Additional experiments
We illustrate the success rate (%) comparison between MOBILE, MOPO and Ours (BECAUSE) in the Unlock environments with six evaluation settings. We run experiments with 10 random seeds and report the mean and 95% confidence interval with t-testing. We can see some improvements of MOBILE over MOPO under some OOD settings, yet the gap between MOBILE and our methods is still significant.
| Env | MOPO | MOBILE | Ours | Env | MOPO | MOBILE | Ours |
|---|---|---|---|---|---|---|---|
| Unlock-I-R | 21.5(1.9) | 15.9(1.0) | 32.7(2.8) | Unlock-O-R | 16.6 (1.3) | 12.8(0.8) | 27.6(2.0) |
| Unlock-I-M | 84.8(5.1) | 72.4(1.7) | 98.0(4.9) | Unlock-O-M | 39.5(4.7) | 40.7(1.8) | 68.8(1.5) |
| Unlock-I-E | 88.8(4.6) | 78.3(1.2) | 97.4(1.0) | Unlock-O-E | 39.9(4.4) | 45.6(2.1) | 82.1(6.5) |
We experiment on RGB images instead of vector observation of Unlock, and compare our method with two of our baselines, ICIL (model-free) and IFactor (model-based). We run experiments with 10 random seeds and report the mean success rate (%) and its 95% confidence interval with t-testing. All the methods have performance decay compared to the vector state setting, yet our method can still prevail under visual inputs:
| Env | ICIL | IFactor | Ours | Env | ICIL | IFactor | Ours |
|---|---|---|---|---|---|---|---|
| Unlock-I-R | 0.8(0.8) | 4.3(1.1) | 15.7(3.3) | Unlock-O-R | 1.5(1.8) | 4.7(1.6) | 5.9(0.9) |
| Unlock-I-M | 5.3(2.0) | 30.2(4.1) | 62.0(4.6) | Unlock-O-M | 8.6(4.2) | 15.4(2.4) | 71.6(9.1) |
| Unlock-I-E | 8.7(3.4) | 34.0(4.8) | 63.7(3.9) | Unlock-O-E | 17.1(4.2) | 16.7(3.1) | 73.6(19.5) |
In addition to the above general response, we also illustrate some tables that discuss related work, additional experiment details and new illustration examples in the one-page supplementary material.

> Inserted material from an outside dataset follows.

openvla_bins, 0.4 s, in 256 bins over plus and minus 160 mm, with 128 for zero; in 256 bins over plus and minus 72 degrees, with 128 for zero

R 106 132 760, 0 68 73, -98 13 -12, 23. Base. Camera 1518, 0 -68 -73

This paper studies the objective mismatch in offline model-based RL between learning the transition dynamics and the optimal policy of the MDP. Improving one objective does not necessarily improve the other in practice. It hypothesizes the disconnection is caused by the spurious correlations and proposes to solve the problem with a bilinear causal representation.
Pros
- Most reviewers consider the paper is well written and easy to follow
- The method is well motivated and the proposed method is technically sound
- Thorough theoretical analysis
- Experiments and ablation study show the benefit of the proposed method
Cons
- Multiple reviewers were concerned on the assumption of invariant caual graph and bilinear causal structure. The authors provided detailed discussion on its applicability in real problems.
- Reviewer aSxm pointed out some missing related work, which authors have provided additional disucssion.

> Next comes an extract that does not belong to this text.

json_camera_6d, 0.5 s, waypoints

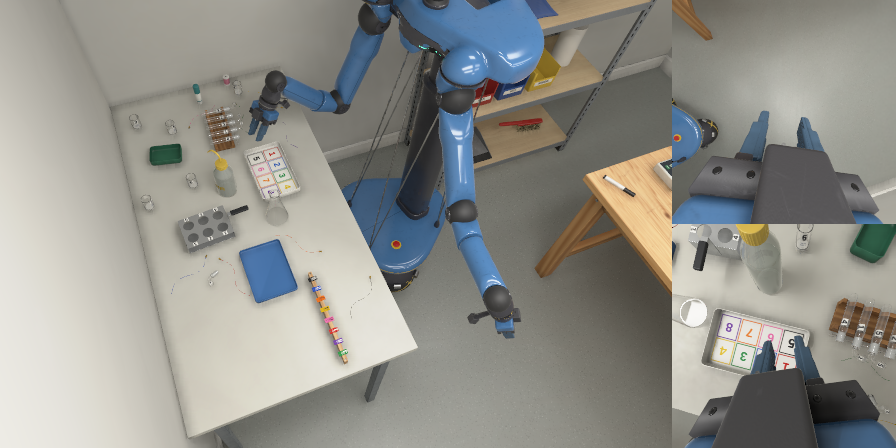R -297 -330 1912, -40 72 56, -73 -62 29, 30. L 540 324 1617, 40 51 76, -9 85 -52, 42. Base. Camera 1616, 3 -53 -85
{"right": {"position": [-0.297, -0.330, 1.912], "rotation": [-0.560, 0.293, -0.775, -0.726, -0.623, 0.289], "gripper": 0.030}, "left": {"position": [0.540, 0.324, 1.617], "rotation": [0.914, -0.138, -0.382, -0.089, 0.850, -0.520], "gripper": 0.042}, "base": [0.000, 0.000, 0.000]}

- Reviewer ne9G was concerned of a lack of experiments with stronger baselines. The authors provided more experiments accordingly.
- Reviewer 8enR is concerned of the use of term "world model" that led to a lengthy discussion. While there's still disagreement on whether its appropriate to use "world model", it does not impact the core contribution of the this submission.
I would strongly encourage the authors to incorporate their additional remarks and clarification in the rebuttal in their final response. Please also make a clear definition of the "world model" or dynamics model, if they decide to rename it to, in the revision to avoid ambiguities from the literature.